Before they take off early for Thanksgiving break, the Supreme Court will hear oral arguments in five cases this week, which Legal Consultant Andrew Cohen calls a fairly eclectic mix of issues. They range from how the Coal Industry Retiree Health Benefit Act ought to be interpreted to how far a trial judge must go in asking about a defense attorney's conflict of interest.

On Monday, the Justices will listen to arguments in two cases relating to the criminal justice system. In Mickens v. Taylor, the Court will hear a case out of Virginia in which Walter Mickens, Jr. was convicted and sentenced to death for the 1992 murder of teenager Timothy Hall. As it turned out, Mickens' lawyer during the trial, a fellow named Bryan Saunders, also had represented Hall, the victim, on unrelated charges which were pending at the time of his death. The trial judge had appointed Saunders to represent Hall and then, later, had chosed Saunders to represent Mickens. Mickens didn't know about the double representation; Saunders never mentioned it to anyone; and the judge didn't say anything about it either.

CBS Legal Consultant
Andrew Cohen

After the trial, Mickens' new attorneys (all capital defendants are given new attorneys during their federal appeal) discovered Saunders' dual role. They argued that Mickens had been denied effective assistance of counsel because Saunders hadn't told him that he was representing the victim at the time of his death.

Sounds reasonable enough to me.

But a federal judge and then the whole 4th U.S. Circuit Court of Appeals ruled that there was no actual conflict of interest between Mickens and his attorney and even if there were it had not affected Saunders' ability to represent his client. The Supreme Court will have the final say.

On Tuesday, the Justices take on another two cases touching upon the criminal justice system. In United States v. Vonn, the Justices will be asked to decide how often during the pre-trial process a defendant must be advised of his right to an attorney at trial. In Alphonso Vonn's case, he was advised of that right first by a federal magistrate during his initial appearance. At his subsequent arraignment, he also was advised by a judge of his right to counsel throughout his case. He even signed a form acknowledging that he understood those rights. But the federal judge who in 1997 accepted Vonn's guilty plea to armed bank robbery apparently forgot to mention that right again to Vonn during the colloquy that always must take place between the defendant and the juge during a plea session. Later, Vonn also pleaded guilty to two other charges and, again, the judge said nothing at the time about his right to counsel at trial. Vonn's public defender said nothing.

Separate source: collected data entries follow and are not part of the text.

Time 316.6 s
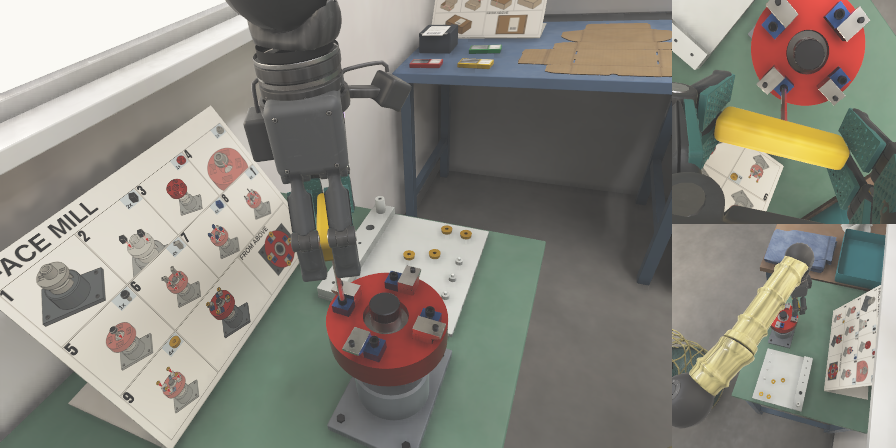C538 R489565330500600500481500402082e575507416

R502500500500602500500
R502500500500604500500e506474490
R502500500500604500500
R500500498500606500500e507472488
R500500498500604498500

When Vonn changed his mind a year later, and tried to withdraw his guilty plea, his request was denied. He appealed and the 9th U.S. Circuit Court of Appeals — the California based federal appeals court which almost always butts heads with the more conservative Supreme Court — ruled that Vonn had indeed been wronged by the omission. The High Court will be asked as part of this appeal to perhaps choose between two very different legal standards governing such appeals.

The Court also will take on another appeal from the 9th U.S. Circuit Court of Appeals on the issue of whether someone's consent to a warrantless search as part of a probation agreement (i.e., for probation purposes) gives law enforcement officials the right to a warrantless search for investigative purposes.

On Wednesday, the Court will take a break from criminal law and focus upon two civil statutes. First, the Court will look at the case of a Kentucky woman who sued Toyota under the Americans with Disabilities Act, arguing that she became disabled after three months of using vibrating tools. She contends that the company failed to reasonably accommodate her disability. Toyota contends that it tried to accommodate her but that she doesn't warrant protection under the ADA because she is only partially impaired. This will be the second ADA case of the Court's just-begun term.

Finally, on Wednesday, the Court will hear arguments in a case that means an awful lot to a few and very little to most. The Justices will decide how far the Coal Industry Retiree Health Benefit Act goes in protecting beneficiaries even at the expense of successor companies.